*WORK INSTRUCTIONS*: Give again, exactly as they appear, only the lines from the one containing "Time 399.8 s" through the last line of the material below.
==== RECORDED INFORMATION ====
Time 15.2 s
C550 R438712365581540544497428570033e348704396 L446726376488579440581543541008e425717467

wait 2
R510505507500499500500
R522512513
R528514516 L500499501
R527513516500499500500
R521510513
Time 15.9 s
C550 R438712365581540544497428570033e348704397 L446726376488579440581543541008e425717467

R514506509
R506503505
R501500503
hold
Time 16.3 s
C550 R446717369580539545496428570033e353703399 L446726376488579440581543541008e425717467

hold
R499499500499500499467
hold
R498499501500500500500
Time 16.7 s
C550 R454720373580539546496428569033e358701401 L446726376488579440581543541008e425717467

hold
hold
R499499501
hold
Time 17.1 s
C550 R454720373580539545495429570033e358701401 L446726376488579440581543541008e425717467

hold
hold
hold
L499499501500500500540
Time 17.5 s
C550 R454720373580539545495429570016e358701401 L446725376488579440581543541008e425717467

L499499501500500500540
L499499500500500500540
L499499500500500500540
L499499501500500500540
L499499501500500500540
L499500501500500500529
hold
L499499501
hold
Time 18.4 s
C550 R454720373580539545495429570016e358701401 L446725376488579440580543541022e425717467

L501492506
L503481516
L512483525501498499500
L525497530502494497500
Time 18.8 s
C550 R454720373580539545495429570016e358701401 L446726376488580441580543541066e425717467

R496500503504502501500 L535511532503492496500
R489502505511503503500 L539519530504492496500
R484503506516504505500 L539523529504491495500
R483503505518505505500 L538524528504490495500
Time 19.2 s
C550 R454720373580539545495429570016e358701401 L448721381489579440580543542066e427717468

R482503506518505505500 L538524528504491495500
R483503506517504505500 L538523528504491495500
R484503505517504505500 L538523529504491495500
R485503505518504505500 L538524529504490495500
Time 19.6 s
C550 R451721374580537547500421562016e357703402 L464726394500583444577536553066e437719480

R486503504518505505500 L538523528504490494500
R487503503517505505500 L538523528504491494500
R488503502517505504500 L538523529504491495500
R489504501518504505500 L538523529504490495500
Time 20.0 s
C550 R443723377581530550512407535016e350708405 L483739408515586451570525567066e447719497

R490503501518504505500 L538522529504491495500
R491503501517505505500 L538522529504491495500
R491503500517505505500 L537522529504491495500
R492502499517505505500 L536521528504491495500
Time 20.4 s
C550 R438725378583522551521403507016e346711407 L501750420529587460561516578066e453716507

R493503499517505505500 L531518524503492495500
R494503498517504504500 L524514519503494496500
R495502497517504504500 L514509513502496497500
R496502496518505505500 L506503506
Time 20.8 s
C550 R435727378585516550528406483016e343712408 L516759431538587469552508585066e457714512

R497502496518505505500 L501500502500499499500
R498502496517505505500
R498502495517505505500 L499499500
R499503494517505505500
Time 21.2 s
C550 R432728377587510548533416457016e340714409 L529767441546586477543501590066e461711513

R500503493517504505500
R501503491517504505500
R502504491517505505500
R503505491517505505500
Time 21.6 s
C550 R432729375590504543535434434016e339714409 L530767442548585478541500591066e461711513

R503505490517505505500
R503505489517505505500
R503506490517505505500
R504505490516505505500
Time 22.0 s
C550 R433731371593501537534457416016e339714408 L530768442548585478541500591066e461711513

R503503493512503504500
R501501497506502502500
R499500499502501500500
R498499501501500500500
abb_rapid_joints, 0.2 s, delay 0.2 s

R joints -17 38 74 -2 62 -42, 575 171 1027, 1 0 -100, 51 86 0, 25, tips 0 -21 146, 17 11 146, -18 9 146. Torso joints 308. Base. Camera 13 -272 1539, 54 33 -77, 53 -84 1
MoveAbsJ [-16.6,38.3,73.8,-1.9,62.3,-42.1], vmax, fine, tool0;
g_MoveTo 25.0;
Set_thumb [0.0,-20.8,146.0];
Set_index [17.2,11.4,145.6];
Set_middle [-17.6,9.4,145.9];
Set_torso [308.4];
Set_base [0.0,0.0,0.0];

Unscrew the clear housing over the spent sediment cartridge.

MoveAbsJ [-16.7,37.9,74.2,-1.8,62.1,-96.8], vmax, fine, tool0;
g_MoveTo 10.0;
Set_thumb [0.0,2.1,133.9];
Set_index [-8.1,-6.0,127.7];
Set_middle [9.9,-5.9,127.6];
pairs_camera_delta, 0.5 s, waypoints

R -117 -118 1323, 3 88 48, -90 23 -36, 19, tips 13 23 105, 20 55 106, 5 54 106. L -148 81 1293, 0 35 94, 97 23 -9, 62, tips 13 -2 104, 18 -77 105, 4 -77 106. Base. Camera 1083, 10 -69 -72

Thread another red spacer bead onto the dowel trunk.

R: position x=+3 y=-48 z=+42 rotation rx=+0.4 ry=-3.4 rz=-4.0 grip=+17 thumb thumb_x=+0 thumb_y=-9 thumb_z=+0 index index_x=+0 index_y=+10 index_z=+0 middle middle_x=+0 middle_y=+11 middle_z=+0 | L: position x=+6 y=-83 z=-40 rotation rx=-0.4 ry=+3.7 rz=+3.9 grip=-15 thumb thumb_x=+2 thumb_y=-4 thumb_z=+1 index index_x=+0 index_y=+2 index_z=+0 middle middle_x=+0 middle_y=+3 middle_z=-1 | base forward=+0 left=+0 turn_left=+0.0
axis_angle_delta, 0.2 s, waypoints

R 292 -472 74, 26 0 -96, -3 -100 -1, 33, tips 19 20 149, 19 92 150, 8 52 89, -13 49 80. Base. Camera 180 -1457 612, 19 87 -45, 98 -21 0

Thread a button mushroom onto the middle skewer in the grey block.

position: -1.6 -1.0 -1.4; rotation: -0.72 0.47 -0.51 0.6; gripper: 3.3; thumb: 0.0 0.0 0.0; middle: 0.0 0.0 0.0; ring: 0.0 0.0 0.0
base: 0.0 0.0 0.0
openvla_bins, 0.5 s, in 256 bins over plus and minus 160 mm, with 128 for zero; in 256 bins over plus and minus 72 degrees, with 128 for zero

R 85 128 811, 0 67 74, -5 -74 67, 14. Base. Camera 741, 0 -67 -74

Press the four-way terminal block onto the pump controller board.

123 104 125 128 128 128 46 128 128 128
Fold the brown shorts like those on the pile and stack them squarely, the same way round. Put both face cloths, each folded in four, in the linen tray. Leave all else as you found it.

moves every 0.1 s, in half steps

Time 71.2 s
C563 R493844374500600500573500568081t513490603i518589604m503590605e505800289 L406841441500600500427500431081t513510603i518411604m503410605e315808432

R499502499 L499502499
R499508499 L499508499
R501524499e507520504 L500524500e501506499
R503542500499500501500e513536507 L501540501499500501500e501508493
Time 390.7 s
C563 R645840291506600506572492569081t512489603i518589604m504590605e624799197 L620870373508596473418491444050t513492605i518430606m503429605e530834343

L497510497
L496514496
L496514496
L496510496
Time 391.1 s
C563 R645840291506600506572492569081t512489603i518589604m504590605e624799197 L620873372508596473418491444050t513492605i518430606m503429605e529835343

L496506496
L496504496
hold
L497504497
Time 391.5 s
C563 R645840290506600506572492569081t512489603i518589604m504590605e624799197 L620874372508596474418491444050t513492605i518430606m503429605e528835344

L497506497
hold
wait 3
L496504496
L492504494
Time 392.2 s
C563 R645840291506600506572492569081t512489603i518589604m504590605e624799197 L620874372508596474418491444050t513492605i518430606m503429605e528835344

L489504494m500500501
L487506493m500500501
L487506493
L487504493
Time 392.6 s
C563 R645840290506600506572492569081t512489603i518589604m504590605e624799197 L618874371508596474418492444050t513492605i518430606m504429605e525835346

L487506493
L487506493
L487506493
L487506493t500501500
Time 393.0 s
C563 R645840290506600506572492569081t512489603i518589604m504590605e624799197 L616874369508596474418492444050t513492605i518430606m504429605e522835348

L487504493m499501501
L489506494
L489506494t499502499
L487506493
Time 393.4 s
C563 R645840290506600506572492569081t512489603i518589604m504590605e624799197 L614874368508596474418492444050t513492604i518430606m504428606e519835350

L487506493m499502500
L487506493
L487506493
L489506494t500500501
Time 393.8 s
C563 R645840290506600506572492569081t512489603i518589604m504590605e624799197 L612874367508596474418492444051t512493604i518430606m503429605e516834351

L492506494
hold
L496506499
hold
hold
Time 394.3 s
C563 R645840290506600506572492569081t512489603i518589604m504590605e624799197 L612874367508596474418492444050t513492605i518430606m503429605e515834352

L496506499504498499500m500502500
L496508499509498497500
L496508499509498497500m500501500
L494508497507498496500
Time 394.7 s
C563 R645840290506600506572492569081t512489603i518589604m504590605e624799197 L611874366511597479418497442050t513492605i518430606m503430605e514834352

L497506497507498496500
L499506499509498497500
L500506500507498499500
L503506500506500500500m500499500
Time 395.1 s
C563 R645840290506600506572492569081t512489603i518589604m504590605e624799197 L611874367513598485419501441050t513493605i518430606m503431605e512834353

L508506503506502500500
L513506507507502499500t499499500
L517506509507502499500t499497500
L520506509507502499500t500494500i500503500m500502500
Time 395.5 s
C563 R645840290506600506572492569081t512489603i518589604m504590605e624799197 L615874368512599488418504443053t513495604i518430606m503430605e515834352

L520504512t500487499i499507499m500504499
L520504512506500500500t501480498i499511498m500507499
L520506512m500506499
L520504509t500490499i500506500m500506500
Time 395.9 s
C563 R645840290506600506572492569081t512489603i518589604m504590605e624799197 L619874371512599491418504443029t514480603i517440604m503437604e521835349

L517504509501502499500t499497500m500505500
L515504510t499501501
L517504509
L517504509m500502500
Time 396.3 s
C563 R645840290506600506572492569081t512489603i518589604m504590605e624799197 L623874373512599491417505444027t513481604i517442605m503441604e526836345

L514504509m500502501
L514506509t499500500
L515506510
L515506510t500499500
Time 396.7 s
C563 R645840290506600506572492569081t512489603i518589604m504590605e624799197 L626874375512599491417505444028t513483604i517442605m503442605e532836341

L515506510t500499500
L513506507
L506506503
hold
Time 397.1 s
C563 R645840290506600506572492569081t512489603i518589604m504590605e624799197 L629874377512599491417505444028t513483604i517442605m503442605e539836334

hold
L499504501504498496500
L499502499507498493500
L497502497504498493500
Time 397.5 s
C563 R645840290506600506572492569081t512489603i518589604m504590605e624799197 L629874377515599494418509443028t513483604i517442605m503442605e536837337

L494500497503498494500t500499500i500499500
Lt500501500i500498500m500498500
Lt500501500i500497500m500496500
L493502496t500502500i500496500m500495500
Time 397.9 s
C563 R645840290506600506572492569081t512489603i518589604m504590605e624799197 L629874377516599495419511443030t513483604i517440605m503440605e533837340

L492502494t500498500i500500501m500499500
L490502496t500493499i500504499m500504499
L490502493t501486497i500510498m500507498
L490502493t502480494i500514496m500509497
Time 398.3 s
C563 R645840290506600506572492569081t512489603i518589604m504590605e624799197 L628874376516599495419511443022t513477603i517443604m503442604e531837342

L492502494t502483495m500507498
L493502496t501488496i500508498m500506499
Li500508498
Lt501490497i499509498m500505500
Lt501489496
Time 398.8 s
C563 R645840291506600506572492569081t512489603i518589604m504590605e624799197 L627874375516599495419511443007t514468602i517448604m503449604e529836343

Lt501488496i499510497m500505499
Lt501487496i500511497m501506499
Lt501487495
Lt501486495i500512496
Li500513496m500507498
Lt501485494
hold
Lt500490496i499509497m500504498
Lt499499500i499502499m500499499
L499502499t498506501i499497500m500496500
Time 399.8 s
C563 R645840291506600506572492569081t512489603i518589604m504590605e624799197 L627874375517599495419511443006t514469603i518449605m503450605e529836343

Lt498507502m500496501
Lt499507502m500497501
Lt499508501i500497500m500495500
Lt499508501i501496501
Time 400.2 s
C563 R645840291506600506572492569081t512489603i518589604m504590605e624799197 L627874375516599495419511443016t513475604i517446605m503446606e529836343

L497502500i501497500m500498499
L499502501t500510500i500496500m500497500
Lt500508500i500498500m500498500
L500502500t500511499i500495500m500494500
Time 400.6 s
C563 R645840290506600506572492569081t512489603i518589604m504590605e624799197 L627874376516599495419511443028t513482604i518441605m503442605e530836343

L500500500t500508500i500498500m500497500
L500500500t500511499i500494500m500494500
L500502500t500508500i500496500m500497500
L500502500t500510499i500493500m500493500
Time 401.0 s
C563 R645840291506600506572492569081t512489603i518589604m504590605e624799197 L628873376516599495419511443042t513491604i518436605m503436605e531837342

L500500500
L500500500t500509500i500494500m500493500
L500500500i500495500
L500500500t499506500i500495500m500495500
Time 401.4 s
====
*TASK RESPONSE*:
Time 399.8 s
C563 R645840291506600506572492569081t512489603i518589604m504590605e624799197 L627874375517599495419511443006t514469603i518449605m503450605e529836343

Lt498507502m500496501
Lt499507502m500497501
Lt499508501i500497500m500495500
Lt499508501i501496501
Time 400.2 s
C563 R645840291506600506572492569081t512489603i518589604m504590605e624799197 L627874375516599495419511443016t513475604i517446605m503446606e529836343

L497502500i501497500m500498499
L499502501t500510500i500496500m500497500
Lt500508500i500498500m500498500
L500502500t500511499i500495500m500494500
Time 400.6 s
C563 R645840290506600506572492569081t512489603i518589604m504590605e624799197 L627874376516599495419511443028t513482604i518441605m503442605e530836343

L500500500t500508500i500498500m500497500
L500500500t500511499i500494500m500494500
L500502500t500508500i500496500m500497500
L500502500t500510499i500493500m500493500
Time 401.0 s
C563 R645840291506600506572492569081t512489603i518589604m504590605e624799197 L628873376516599495419511443042t513491604i518436605m503436605e531837342

L500500500
L500500500t500509500i500494500m500493500
L500500500i500495500
L500500500t499506500i500495500m500495500
Time 401.4 s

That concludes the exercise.